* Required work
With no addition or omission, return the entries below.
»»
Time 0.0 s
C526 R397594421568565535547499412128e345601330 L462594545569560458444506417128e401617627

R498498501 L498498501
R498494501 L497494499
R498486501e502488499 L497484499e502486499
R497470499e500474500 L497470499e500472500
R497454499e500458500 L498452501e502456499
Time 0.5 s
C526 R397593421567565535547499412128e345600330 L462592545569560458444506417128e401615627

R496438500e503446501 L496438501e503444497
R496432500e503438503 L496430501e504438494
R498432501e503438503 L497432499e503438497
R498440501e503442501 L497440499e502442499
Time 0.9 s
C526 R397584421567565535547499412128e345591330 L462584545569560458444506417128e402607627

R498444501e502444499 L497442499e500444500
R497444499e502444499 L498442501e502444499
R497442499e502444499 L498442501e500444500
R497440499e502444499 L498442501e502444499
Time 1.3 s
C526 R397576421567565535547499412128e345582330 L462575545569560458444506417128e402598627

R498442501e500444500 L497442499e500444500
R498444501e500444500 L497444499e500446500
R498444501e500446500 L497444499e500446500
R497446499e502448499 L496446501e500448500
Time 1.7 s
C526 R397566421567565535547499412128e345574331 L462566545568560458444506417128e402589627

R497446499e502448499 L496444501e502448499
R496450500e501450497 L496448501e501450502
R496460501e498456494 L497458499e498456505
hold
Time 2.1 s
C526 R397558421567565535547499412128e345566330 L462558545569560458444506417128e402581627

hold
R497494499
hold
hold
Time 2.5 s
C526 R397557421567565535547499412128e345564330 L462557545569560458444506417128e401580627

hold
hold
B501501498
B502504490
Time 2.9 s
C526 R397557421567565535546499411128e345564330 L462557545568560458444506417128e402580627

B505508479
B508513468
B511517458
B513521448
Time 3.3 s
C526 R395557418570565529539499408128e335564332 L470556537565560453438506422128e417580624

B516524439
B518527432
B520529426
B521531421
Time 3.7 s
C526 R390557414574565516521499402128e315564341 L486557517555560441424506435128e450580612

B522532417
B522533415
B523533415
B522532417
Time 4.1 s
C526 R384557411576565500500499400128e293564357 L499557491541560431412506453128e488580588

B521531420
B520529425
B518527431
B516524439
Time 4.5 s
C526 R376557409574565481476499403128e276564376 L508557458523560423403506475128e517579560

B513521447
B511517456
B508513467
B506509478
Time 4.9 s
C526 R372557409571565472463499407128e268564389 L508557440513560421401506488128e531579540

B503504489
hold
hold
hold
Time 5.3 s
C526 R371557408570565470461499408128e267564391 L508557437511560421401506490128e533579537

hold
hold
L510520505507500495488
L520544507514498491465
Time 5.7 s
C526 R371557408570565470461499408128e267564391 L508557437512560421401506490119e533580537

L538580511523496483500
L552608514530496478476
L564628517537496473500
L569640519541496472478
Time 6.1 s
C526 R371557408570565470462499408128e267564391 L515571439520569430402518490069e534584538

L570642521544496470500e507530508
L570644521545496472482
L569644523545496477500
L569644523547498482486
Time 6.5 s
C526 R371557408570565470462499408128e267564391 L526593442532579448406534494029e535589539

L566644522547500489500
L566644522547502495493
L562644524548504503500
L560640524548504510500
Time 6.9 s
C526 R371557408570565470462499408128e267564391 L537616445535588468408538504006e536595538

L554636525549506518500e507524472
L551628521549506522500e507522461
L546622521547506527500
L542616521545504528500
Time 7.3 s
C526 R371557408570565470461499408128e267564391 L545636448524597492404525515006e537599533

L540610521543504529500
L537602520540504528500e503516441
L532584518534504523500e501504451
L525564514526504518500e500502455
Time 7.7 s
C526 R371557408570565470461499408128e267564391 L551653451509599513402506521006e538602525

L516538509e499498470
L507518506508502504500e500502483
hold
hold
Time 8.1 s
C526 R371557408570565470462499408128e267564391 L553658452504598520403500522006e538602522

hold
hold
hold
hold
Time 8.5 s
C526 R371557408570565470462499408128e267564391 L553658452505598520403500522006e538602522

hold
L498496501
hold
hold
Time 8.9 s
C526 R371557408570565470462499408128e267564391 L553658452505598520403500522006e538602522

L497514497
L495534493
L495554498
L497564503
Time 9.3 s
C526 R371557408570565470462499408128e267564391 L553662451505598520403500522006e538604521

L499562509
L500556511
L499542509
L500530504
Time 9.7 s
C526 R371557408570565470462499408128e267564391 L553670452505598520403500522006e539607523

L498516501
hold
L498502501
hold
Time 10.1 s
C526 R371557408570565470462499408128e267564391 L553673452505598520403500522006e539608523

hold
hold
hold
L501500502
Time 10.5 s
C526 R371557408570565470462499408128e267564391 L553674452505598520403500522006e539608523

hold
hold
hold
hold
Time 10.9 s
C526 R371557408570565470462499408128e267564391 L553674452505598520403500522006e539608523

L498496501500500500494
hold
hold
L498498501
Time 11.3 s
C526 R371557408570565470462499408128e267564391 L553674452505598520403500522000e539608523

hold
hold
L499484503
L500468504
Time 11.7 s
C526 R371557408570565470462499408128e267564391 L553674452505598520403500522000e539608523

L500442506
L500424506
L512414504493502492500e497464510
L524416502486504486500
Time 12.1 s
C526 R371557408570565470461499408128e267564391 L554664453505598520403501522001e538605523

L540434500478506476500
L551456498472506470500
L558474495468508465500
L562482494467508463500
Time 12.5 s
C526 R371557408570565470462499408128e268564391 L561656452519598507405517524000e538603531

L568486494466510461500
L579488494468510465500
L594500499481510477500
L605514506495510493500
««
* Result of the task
Time 0.0 s
C526 R397594421568565535547499412128e345601330 L462594545569560458444506417128e401617627

R498498501 L498498501
R498494501 L497494499
R498486501e502488499 L497484499e502486499
R497470499e500474500 L497470499e500472500
R497454499e500458500 L498452501e502456499
Time 0.5 s
C526 R397593421567565535547499412128e345600330 L462592545569560458444506417128e401615627

R496438500e503446501 L496438501e503444497
R496432500e503438503 L496430501e504438494
R498432501e503438503 L497432499e503438497
R498440501e503442501 L497440499e502442499
Time 0.9 s
C526 R397584421567565535547499412128e345591330 L462584545569560458444506417128e402607627

R498444501e502444499 L497442499e500444500
R497444499e502444499 L498442501e502444499
R497442499e502444499 L498442501e500444500
R497440499e502444499 L498442501e502444499
Time 1.3 s
C526 R397576421567565535547499412128e345582330 L462575545569560458444506417128e402598627

R498442501e500444500 L497442499e500444500
R498444501e500444500 L497444499e500446500
R498444501e500446500 L497444499e500446500
R497446499e502448499 L496446501e500448500
Time 1.7 s
C526 R397566421567565535547499412128e345574331 L462566545568560458444506417128e402589627

R497446499e502448499 L496444501e502448499
R496450500e501450497 L496448501e501450502
R496460501e498456494 L497458499e498456505
hold
Time 2.1 s
C526 R397558421567565535547499412128e345566330 L462558545569560458444506417128e402581627

hold
R497494499
hold
hold
Time 2.5 s
C526 R397557421567565535547499412128e345564330 L462557545569560458444506417128e401580627

hold
hold
B501501498
B502504490
Time 2.9 s
C526 R397557421567565535546499411128e345564330 L462557545568560458444506417128e402580627

B505508479
B508513468
B511517458
B513521448
Time 3.3 s
C526 R395557418570565529539499408128e335564332 L470556537565560453438506422128e417580624

B516524439
B518527432
B520529426
B521531421
Time 3.7 s
C526 R390557414574565516521499402128e315564341 L486557517555560441424506435128e450580612

B522532417
B522533415
B523533415
B522532417
Time 4.1 s
C526 R384557411576565500500499400128e293564357 L499557491541560431412506453128e488580588

B521531420
B520529425
B518527431
B516524439
Time 4.5 s
C526 R376557409574565481476499403128e276564376 L508557458523560423403506475128e517579560

B513521447
B511517456
B508513467
B506509478
Time 4.9 s
C526 R372557409571565472463499407128e268564389 L508557440513560421401506488128e531579540

B503504489
hold
hold
hold
Time 5.3 s
C526 R371557408570565470461499408128e267564391 L508557437511560421401506490128e533579537

hold
hold
L510520505507500495488
L520544507514498491465
Time 5.7 s
C526 R371557408570565470461499408128e267564391 L508557437512560421401506490119e533580537

L538580511523496483500
L552608514530496478476
L564628517537496473500
L569640519541496472478
Time 6.1 s
C526 R371557408570565470462499408128e267564391 L515571439520569430402518490069e534584538

L570642521544496470500e507530508
L570644521545496472482
L569644523545496477500
L569644523547498482486
Time 6.5 s
C526 R371557408570565470462499408128e267564391 L526593442532579448406534494029e535589539

L566644522547500489500
L566644522547502495493
L562644524548504503500
L560640524548504510500
Time 6.9 s
C526 R371557408570565470462499408128e267564391 L537616445535588468408538504006e536595538

L554636525549506518500e507524472
L551628521549506522500e507522461
L546622521547506527500
L542616521545504528500
Time 7.3 s
C526 R371557408570565470461499408128e267564391 L545636448524597492404525515006e537599533

L540610521543504529500
L537602520540504528500e503516441
L532584518534504523500e501504451
L525564514526504518500e500502455
Time 7.7 s
C526 R371557408570565470461499408128e267564391 L551653451509599513402506521006e538602525

L516538509e499498470
L507518506508502504500e500502483
hold
hold
Time 8.1 s
C526 R371557408570565470462499408128e267564391 L553658452504598520403500522006e538602522

hold
hold
hold
hold
Time 8.5 s
C526 R371557408570565470462499408128e267564391 L553658452505598520403500522006e538602522

hold
L498496501
hold
hold
Time 8.9 s
C526 R371557408570565470462499408128e267564391 L553658452505598520403500522006e538602522

L497514497
L495534493
L495554498
L497564503
Time 9.3 s
C526 R371557408570565470462499408128e267564391 L553662451505598520403500522006e538604521

L499562509
L500556511
L499542509
L500530504
Time 9.7 s
C526 R371557408570565470462499408128e267564391 L553670452505598520403500522006e539607523

L498516501
hold
L498502501
hold
Time 10.1 s
C526 R371557408570565470462499408128e267564391 L553673452505598520403500522006e539608523

hold
hold
hold
L501500502
Time 10.5 s
C526 R371557408570565470462499408128e267564391 L553674452505598520403500522006e539608523

hold
hold
hold
hold
Time 10.9 s
C526 R371557408570565470462499408128e267564391 L553674452505598520403500522006e539608523

L498496501500500500494
hold
hold
L498498501
Time 11.3 s
C526 R371557408570565470462499408128e267564391 L553674452505598520403500522000e539608523

hold
hold
L499484503
L500468504
Time 11.7 s
C526 R371557408570565470462499408128e267564391 L553674452505598520403500522000e539608523

L500442506
L500424506
L512414504493502492500e497464510
L524416502486504486500
Time 12.1 s
C526 R371557408570565470461499408128e267564391 L554664453505598520403501522001e538605523

L540434500478506476500
L551456498472506470500
L558474495468508465500
L562482494467508463500
Time 12.5 s
C526 R371557408570565470462499408128e268564391 L561656452519598507405517524000e538603531

L568486494466510461500
L579488494468510465500
L594500499481510477500
L605514506495510493500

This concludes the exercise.